RBA to block under 50s from pension savings

From left: Retirement Benefits Authority (RBA) Chairman Nelson Havi, National Treasury Principal Secretary Chris Kiptoo and RBA CEO Charles Machira launch the Retirement Benefits Authority Strategic Plan 2024-2029 and the National Retirement Benefits Policy at Kenyatta International Convention Centre (KICC) on August 29, 2024.

Photo credit: File | Nation Media Group

The Retirement Benefits Authority (RBA) is pushing to stop workers from accessing their pension savings before attaining the age of 50 through proposed changes that are aimed at helping contributors build a decent retirement nest egg.

The regulator, in fresh budget proposals that are under public review, wants the Treasury to delete part of the law allowing workers under 50 to access half of their pension benefits when they change jobs.

This law has eroded retirement savings, warns the regulator, leaving retirees with inadequate savings upon retirement.

Official data shows more than 80 percent of senior citizens work for basic items, raising questions about the adequacy of pension payouts and coverage of retirement benefits.

Analysts point out that the relatively low number of Kenyans saving for pension and the value of retirement payouts have compelled many retirees, especially those approaching the legal retirement age of 60, to continue working.

“Amend provisions on preservations of benefits to prevent access of benefits before retirement age, except under AVC (additional voluntary contributions),” said the RBA in the proposals to take effect starting July.

“Given increasing life expectancy and low savings rate, early access to benefits further reduces the income replacement ratio for members.

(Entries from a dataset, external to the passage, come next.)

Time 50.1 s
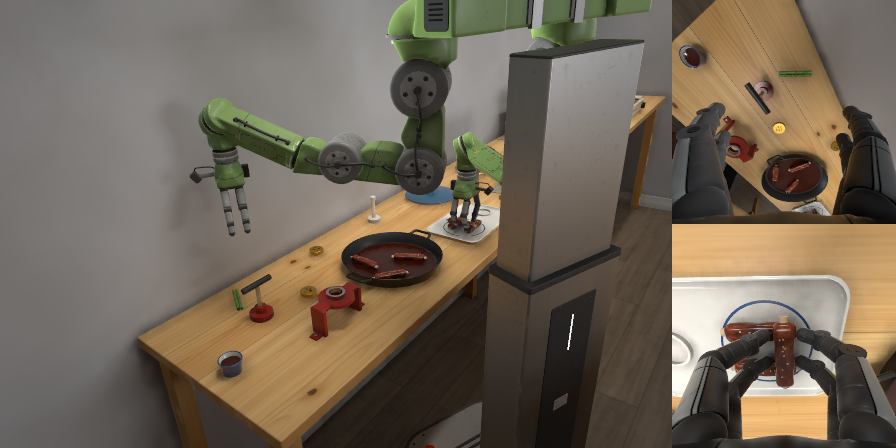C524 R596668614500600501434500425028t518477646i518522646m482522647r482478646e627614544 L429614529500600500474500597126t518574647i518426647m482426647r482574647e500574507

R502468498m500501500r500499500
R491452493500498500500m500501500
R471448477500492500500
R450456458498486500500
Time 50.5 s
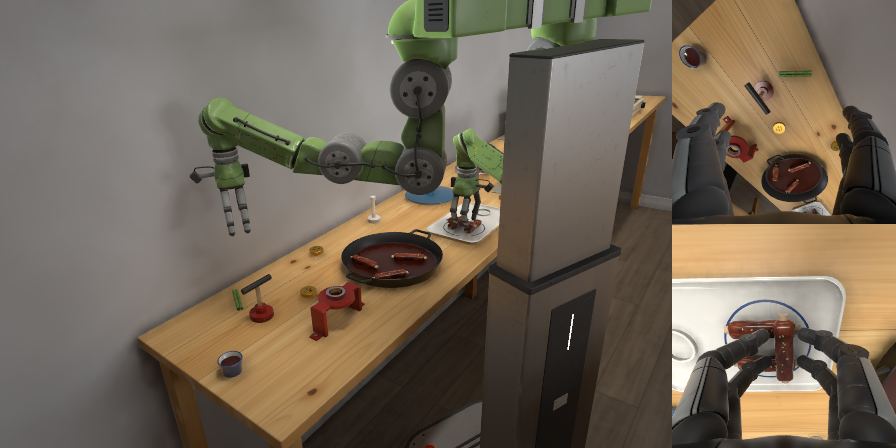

Accessing 50 percent of all benefits, including additional voluntary contributions (AVCs), can be a deterrent from saving in a scheme.”

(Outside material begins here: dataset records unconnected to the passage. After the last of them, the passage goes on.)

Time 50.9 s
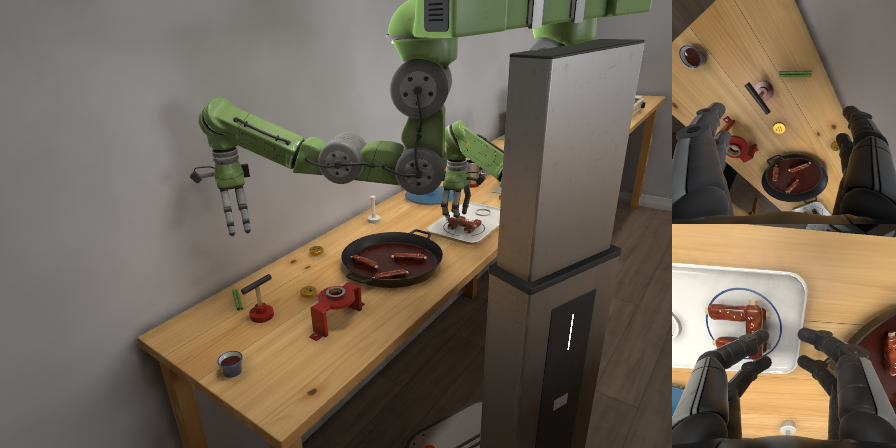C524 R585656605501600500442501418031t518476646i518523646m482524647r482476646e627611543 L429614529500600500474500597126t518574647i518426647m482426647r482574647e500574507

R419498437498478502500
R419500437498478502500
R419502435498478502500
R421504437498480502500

The surge in layoffs witnessed after the economic hardships related to Covid-19, which began in 2020, has seen a rise in pension contributors accessing part of their retirement savings before they reach the age of 50.

Adopting the RBA’s proposal would see Kenyan workers access their pension benefits, including the matched employer contributions, upon the attainment of the age of 50 -- which is the legally set early retirement age.

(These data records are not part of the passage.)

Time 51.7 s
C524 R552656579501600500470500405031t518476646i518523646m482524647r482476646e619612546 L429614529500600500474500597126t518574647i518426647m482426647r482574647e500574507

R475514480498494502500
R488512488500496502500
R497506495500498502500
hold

At 50, they must show proof of being unemployed.

Workers can tap their full pension before age 50 on grounds of ill health or when migrating out of Kenya permanently.

“A member may opt for payment of the total amount of the vested accrued benefits before attaining the retirement age on grounds of ill health, to the extent that it would occasion their retirement,” the RBA says.

The proposals to curb early payouts emerge in an era where retirees have continued to work because of lack or inadequate pension.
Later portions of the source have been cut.